Disagree, but it depends on what he means by social responsibility. To me, a social responsibility means a responsibility you have to others. An important responsibility you have to others is to avoid violating their individual rights. So I think a social responsibility of business is to not violate the rights of people. When he calls it ‘The Social Responsibility of Business’, Friedman implies that the sole responsibility of business to others is to increase its profits, which means that he thinks businesses don’t have a responsibility to avoid violating peoples rights.
I don’t know I know enough about Amazon to answer this, but I expect like other big companies they are bad.
I hadn’t seen it before, but I think it says that businessman qua employee should foresake his conscience (and his other values)?
It’s strange that he’s suggesting an individual use their values and conscience to make decisions about where to work, but then suggest he forsake them once he is in that job. What’s the point in using your values to decide where to work if you’re just going to forsake them? Why stop being critical of your job in terms of your values as soon as you get the job? It doesn’t make sense.
Is the question asking for my estimation of how Milton Friedman thinks about big business in general, and whether he is perhaps biased toward them? And not to do with the facts of whether Amazon is bad or not?
Like I think they should maximise profits and care about other things too like, making a great product/service, being a great place to work for employees.
I’m reminded of the discussion at the end of Goldratt’s It’s Not Luck where they are discussing the goals of a business. Here is a excerpt:
His expression shows that he doesn’t agree yet. No wonder, for a long time we thought that business and social values were almost contradictory. They were. Not anymore.

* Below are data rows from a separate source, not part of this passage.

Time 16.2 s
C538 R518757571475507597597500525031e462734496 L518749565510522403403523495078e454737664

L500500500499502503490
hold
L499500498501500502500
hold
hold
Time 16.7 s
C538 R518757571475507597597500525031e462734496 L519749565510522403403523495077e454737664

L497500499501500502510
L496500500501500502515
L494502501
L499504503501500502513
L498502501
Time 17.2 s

To help him quickly digest it, I say, “Let me review what we have agreed on. We agreed that we should, ‘Make money now as well as in the future,’ ‘Provide a secure and satisfying environment for employees now as well as in the future,’ and ‘Provide satisfaction to the market now as well as in the future.’ The first one represents the traditional view of people who own companies. The second is the traditional view of the unions, the employees’ representatives. And the third expresses the message that all new management methods are zealously advocating. We, as top managers, must make sure that our companies provide all of them.”
“Easy to say,” Granby sighs. “The problem is that so often there are conflicts between them.”

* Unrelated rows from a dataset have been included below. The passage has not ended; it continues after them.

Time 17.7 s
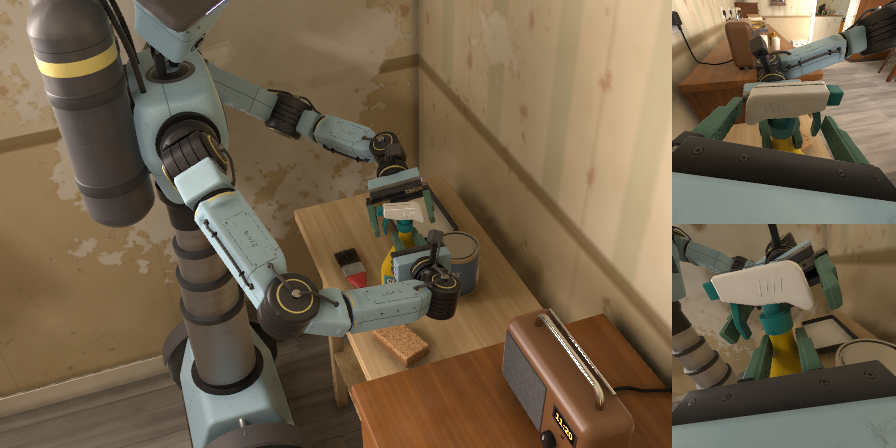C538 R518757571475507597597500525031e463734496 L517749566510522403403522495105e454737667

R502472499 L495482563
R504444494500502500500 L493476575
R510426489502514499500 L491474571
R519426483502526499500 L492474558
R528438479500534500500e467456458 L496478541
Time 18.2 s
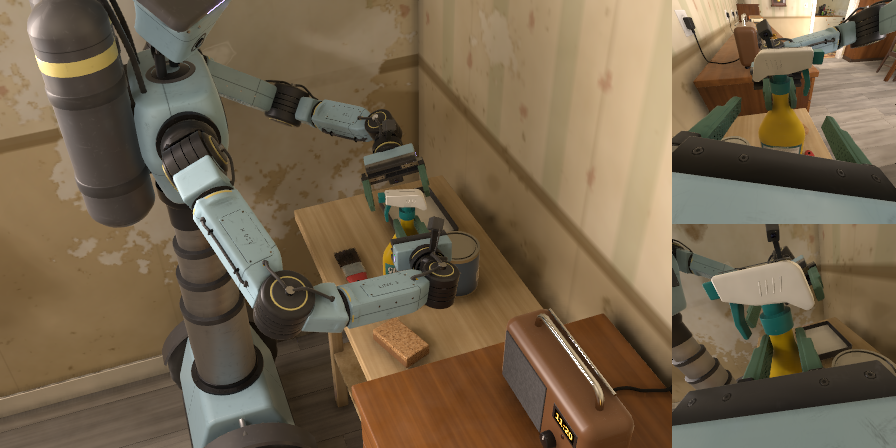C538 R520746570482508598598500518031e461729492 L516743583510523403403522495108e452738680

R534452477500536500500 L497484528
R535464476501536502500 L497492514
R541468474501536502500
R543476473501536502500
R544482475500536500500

“No, there aren’t,” I say. “There are modes of operations that apparently conflict with one of them. These same modes in the long run conflict with all of them.”
“What you are telling us,” Jim is trying hard to digest, “is that we have to realize that there is no conflict between them. That they don’t contradict but in fact supplement each other.”
“Precisely.”
“Alex is probably right,” Brandon joins me. “As people who believe in making money as the goal we are also awakened to the fact that the other two entities are absolutely necessary conditions for achieving our goal.”
“The same awakening is happening in the other camps,” I add. “Show me a union leader who believes that there is job security in a company that constantly loses money. Show me a quality zealot who thinks that a company can provide good service to the market while constantly losing money.”
I think you’re interpreting the word “maximize” loosely and I’m not. Can you look up the definition, think it over, and see if you can figure out what I mean.